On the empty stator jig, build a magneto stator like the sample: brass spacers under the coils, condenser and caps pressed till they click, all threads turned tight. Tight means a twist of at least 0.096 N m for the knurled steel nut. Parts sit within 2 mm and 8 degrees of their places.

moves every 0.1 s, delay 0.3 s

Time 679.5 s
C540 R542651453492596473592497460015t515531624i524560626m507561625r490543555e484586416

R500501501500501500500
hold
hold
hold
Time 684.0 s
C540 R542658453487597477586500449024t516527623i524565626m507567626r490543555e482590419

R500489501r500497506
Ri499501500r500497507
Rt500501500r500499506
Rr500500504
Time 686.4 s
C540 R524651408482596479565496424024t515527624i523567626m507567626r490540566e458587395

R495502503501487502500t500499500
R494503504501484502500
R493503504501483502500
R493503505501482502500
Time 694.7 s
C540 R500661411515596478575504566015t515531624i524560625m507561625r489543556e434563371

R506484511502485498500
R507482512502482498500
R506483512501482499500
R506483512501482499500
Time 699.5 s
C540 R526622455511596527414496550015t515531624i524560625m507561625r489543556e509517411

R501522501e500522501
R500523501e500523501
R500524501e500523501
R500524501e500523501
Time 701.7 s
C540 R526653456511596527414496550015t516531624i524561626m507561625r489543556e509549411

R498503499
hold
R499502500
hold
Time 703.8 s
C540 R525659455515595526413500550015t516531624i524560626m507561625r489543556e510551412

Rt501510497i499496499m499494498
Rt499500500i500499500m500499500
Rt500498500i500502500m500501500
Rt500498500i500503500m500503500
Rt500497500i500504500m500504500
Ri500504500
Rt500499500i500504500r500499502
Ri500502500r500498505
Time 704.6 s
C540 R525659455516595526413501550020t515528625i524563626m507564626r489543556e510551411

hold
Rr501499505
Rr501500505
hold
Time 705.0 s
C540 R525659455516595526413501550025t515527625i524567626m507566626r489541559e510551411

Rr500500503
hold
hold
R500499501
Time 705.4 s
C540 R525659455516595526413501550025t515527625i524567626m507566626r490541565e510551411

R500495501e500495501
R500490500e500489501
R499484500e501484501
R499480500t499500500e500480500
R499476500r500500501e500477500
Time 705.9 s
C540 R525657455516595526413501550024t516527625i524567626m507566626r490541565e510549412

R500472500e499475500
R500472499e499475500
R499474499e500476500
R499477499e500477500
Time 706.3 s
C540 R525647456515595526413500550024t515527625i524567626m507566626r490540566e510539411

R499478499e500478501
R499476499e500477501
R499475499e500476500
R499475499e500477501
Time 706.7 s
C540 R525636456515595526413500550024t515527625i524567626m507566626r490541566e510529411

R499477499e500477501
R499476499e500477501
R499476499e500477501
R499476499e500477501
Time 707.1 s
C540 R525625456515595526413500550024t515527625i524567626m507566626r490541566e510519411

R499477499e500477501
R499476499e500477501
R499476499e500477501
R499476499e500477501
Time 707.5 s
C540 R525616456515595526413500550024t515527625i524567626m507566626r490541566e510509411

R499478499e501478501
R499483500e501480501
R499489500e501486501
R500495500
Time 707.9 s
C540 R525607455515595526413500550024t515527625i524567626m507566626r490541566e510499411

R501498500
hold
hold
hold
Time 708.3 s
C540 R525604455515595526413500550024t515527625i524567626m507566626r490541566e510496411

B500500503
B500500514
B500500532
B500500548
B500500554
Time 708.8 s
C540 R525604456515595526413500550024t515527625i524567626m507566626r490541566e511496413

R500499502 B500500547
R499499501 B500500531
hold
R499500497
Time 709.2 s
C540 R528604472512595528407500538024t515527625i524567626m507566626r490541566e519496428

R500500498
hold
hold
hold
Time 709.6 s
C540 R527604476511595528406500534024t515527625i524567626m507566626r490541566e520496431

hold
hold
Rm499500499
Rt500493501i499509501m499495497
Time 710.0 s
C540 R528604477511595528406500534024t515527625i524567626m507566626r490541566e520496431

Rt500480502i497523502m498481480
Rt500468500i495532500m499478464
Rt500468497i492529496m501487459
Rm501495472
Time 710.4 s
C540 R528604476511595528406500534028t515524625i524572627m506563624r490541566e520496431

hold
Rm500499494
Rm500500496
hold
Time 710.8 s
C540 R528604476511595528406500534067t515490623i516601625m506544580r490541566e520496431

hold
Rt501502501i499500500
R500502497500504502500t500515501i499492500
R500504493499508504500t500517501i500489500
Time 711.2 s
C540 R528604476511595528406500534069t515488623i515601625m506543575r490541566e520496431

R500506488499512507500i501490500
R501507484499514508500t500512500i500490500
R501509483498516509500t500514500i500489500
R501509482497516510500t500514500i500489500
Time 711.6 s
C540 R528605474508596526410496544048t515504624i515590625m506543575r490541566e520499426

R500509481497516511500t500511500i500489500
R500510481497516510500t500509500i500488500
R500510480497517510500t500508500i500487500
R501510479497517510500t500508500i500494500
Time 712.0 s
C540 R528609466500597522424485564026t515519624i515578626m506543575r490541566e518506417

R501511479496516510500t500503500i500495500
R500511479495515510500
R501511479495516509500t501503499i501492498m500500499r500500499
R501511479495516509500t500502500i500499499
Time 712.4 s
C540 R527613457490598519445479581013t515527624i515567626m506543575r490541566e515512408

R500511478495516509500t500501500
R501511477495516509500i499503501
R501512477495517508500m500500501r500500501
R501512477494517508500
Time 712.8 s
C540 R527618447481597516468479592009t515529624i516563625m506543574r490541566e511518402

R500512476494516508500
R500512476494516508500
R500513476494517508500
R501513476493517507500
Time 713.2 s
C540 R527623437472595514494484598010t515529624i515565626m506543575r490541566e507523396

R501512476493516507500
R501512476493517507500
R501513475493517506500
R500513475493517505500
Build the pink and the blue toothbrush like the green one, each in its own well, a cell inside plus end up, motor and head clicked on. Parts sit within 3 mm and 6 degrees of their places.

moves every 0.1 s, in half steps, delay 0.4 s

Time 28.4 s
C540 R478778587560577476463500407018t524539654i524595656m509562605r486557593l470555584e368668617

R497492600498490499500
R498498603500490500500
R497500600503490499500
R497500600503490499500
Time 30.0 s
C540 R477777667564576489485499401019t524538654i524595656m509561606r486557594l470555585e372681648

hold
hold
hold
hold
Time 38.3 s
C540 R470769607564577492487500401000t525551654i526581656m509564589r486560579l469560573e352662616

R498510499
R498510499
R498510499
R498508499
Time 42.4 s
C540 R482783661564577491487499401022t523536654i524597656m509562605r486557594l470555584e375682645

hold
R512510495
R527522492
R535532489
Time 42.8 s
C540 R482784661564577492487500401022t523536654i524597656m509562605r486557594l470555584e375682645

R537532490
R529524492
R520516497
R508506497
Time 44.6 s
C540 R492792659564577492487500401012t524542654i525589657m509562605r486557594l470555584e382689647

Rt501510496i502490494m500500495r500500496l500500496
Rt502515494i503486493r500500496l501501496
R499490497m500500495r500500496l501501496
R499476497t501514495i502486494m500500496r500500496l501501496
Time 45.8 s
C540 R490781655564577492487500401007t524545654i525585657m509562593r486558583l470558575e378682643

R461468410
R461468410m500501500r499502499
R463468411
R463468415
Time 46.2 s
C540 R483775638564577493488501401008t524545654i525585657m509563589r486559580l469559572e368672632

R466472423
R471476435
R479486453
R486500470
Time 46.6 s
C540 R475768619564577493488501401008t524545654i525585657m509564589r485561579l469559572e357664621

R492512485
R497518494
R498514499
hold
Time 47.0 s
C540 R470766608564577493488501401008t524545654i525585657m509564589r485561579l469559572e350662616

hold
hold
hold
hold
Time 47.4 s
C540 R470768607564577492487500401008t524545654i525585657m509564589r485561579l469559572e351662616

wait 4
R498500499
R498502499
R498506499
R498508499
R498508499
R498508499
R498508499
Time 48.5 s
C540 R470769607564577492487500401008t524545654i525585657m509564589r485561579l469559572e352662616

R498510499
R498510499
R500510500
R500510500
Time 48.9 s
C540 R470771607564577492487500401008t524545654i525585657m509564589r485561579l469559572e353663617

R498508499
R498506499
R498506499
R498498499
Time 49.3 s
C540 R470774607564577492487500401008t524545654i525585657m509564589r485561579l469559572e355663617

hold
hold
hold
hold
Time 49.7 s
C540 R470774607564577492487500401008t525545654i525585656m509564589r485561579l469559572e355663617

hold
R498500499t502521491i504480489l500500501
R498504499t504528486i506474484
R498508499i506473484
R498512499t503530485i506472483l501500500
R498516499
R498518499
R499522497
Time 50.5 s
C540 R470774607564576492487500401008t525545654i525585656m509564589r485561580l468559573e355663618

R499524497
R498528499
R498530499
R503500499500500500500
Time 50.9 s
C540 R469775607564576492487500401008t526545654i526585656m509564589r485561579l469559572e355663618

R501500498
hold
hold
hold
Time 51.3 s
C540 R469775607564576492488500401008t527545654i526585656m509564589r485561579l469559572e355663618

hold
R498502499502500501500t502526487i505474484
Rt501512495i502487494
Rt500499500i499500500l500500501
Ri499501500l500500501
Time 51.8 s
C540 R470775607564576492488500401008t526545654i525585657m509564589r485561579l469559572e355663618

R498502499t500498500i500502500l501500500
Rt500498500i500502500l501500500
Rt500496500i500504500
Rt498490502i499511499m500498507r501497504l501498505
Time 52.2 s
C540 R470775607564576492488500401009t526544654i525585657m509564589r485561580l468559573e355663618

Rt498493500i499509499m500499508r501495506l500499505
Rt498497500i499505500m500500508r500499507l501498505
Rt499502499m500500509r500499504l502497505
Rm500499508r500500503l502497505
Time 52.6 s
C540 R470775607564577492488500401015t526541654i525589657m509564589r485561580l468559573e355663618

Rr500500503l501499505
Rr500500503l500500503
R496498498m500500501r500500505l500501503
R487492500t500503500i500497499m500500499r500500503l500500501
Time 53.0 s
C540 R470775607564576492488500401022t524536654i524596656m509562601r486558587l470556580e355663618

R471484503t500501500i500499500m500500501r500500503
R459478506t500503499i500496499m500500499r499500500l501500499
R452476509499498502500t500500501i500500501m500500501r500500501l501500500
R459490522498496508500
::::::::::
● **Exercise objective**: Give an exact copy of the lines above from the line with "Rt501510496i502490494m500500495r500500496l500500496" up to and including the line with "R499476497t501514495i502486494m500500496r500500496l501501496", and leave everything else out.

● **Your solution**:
Rt501510496i502490494m500500495r500500496l500500496
Rt502515494i503486493r500500496l501501496
R499490497m500500495r500500496l501501496
R499476497t501514495i502486494m500500496r500500496l501501496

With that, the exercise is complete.